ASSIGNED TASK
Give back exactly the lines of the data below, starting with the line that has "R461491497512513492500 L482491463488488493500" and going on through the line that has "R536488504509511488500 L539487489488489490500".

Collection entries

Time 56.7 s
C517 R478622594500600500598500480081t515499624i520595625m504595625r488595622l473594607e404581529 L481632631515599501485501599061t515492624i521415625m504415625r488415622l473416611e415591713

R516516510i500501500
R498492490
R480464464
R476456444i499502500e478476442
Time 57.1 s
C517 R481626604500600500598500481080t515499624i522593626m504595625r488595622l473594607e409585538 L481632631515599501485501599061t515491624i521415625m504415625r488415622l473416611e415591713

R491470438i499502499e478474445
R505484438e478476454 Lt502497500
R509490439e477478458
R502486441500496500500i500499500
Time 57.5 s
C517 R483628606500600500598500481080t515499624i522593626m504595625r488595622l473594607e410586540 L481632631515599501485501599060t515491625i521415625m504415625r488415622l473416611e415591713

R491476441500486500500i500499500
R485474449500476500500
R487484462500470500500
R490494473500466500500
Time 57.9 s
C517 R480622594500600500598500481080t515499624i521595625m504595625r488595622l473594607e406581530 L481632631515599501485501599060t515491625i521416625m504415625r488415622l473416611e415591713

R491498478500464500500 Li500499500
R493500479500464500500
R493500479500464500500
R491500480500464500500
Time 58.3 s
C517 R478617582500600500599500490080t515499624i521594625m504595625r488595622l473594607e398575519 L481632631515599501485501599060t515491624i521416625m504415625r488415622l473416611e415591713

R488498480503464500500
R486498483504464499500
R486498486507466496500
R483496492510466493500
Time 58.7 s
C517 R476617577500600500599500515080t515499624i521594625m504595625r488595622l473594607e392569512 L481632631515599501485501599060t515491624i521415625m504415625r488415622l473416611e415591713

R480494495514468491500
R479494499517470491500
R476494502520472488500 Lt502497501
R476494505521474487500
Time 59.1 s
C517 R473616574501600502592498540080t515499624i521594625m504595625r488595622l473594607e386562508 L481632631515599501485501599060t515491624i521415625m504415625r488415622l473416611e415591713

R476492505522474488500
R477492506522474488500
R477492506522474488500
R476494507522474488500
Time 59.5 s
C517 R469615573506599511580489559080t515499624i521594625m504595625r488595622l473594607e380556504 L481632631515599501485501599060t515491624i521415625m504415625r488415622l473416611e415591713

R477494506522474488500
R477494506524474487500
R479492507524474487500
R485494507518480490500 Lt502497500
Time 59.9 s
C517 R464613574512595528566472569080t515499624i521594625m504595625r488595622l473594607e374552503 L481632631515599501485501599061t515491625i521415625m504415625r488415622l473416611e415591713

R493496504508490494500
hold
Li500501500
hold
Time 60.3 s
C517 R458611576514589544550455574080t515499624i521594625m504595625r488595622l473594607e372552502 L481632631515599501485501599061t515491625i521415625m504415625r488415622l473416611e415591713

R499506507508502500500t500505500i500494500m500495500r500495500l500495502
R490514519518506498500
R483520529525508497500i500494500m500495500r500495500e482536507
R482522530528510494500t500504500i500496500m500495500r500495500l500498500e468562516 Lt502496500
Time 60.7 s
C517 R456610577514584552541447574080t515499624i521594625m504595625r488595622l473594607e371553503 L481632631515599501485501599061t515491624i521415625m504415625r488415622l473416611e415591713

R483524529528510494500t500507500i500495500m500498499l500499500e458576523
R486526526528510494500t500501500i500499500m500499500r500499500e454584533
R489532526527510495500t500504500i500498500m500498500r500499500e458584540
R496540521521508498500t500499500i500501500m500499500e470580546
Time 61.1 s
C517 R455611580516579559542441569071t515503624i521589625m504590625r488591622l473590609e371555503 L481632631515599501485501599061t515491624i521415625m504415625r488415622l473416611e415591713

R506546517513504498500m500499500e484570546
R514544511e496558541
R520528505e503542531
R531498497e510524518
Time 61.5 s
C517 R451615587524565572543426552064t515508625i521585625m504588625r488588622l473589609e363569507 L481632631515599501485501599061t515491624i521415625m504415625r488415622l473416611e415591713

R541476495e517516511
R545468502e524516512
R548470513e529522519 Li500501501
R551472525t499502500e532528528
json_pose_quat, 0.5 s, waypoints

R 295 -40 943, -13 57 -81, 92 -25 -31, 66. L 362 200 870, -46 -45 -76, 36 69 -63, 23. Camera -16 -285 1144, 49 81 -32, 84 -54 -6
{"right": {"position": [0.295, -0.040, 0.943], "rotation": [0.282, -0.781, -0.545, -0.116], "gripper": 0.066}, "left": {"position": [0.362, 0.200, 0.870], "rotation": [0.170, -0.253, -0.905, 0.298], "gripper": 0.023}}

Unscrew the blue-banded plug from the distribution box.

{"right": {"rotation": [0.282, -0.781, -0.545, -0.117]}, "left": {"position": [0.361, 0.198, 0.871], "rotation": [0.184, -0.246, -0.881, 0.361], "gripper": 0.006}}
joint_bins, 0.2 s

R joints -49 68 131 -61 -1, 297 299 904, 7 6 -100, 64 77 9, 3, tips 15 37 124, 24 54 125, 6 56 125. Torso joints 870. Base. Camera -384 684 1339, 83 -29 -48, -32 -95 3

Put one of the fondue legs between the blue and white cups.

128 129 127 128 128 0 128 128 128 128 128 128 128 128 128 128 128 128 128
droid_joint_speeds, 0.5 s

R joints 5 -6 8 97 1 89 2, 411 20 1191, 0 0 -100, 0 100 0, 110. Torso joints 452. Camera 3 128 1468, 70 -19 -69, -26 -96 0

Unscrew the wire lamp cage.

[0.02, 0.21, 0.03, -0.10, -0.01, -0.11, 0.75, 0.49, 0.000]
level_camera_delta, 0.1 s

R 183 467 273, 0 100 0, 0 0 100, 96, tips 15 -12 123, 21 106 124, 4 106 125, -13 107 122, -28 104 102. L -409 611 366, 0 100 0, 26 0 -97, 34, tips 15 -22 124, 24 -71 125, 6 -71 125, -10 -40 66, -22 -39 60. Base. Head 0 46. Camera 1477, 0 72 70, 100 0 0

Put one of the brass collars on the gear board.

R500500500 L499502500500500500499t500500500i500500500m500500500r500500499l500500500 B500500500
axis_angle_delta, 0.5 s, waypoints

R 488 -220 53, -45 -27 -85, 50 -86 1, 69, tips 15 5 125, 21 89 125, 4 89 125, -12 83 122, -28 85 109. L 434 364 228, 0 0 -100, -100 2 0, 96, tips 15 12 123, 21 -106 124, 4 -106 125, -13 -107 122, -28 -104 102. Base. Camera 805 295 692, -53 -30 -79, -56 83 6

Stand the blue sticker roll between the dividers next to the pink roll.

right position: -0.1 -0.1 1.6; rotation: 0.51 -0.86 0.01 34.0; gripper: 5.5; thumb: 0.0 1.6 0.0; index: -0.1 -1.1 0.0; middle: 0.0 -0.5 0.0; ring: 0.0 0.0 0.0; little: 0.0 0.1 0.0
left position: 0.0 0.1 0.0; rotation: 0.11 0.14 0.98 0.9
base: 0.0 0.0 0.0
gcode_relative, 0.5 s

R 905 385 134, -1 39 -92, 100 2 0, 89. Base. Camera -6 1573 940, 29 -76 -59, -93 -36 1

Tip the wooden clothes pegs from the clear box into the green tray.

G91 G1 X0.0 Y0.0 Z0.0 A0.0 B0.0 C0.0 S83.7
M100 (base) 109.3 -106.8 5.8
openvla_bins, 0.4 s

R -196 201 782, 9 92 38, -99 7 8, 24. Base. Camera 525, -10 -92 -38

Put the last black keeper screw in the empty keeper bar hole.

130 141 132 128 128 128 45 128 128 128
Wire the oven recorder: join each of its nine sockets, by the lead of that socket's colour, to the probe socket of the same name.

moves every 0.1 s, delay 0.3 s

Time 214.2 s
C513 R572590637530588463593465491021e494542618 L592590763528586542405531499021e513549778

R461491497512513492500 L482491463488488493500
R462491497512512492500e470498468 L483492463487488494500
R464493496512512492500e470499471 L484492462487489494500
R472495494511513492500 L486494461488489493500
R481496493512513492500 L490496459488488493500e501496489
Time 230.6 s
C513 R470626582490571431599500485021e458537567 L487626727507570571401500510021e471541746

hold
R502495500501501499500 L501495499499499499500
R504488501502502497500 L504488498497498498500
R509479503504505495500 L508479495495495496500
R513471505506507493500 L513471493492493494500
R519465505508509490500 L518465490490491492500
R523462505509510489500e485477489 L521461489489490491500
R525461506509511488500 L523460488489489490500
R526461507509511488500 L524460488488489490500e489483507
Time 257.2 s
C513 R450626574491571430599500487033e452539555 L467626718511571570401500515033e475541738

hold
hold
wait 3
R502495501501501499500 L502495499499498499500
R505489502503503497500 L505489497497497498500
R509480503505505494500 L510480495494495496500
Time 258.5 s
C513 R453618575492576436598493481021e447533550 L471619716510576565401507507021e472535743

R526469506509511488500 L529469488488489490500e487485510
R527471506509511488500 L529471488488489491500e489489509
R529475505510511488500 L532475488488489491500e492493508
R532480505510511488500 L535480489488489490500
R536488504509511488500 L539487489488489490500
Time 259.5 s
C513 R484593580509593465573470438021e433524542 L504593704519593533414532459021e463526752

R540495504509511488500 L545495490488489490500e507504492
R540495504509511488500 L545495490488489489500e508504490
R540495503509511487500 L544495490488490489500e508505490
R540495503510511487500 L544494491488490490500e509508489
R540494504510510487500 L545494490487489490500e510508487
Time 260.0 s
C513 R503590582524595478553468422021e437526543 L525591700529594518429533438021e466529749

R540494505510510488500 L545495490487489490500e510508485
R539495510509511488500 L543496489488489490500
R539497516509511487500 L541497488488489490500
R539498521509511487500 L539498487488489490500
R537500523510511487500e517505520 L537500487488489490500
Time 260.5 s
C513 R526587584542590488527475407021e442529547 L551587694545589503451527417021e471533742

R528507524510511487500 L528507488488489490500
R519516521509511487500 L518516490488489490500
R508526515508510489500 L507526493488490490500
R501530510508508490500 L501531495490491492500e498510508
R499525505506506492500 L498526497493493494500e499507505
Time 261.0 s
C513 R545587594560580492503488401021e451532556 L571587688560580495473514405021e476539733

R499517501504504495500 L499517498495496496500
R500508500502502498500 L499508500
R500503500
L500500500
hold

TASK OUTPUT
R461491497512513492500 L482491463488488493500
R462491497512512492500e470498468 L483492463487488494500
R464493496512512492500e470499471 L484492462487489494500
R472495494511513492500 L486494461488489493500
R481496493512513492500 L490496459488488493500e501496489
Time 230.6 s
C513 R470626582490571431599500485021e458537567 L487626727507570571401500510021e471541746

hold
R502495500501501499500 L501495499499499499500
R504488501502502497500 L504488498497498498500
R509479503504505495500 L508479495495495496500
R513471505506507493500 L513471493492493494500
R519465505508509490500 L518465490490491492500
R523462505509510489500e485477489 L521461489489490491500
R525461506509511488500 L523460488489489490500
R526461507509511488500 L524460488488489490500e489483507
Time 257.2 s
C513 R450626574491571430599500487033e452539555 L467626718511571570401500515033e475541738

hold
hold
wait 3
R502495501501501499500 L502495499499498499500
R505489502503503497500 L505489497497497498500
R509480503505505494500 L510480495494495496500
Time 258.5 s
C513 R453618575492576436598493481021e447533550 L471619716510576565401507507021e472535743

R526469506509511488500 L529469488488489490500e487485510
R527471506509511488500 L529471488488489491500e489489509
R529475505510511488500 L532475488488489491500e492493508
R532480505510511488500 L535480489488489490500
R536488504509511488500 L539487489488489490500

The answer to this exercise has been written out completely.